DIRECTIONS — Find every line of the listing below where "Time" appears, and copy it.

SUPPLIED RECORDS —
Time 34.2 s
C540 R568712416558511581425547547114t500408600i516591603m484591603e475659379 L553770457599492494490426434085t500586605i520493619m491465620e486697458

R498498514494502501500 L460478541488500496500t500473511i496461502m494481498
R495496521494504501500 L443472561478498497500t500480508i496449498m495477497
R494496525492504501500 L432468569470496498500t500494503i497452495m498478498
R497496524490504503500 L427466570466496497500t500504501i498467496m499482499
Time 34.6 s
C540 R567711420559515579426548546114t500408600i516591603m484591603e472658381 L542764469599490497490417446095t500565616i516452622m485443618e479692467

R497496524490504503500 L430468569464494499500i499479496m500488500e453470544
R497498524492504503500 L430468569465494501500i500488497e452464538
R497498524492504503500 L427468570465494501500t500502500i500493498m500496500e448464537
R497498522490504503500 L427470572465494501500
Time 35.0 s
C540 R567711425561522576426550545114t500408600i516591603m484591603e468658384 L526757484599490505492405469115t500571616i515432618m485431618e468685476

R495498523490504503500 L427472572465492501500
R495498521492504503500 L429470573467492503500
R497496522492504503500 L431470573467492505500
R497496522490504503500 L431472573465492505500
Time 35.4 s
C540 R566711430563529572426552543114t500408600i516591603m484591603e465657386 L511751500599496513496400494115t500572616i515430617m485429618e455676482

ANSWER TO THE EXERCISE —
Time 34.2 s
Time 34.6 s
Time 35.0 s
Time 35.4 s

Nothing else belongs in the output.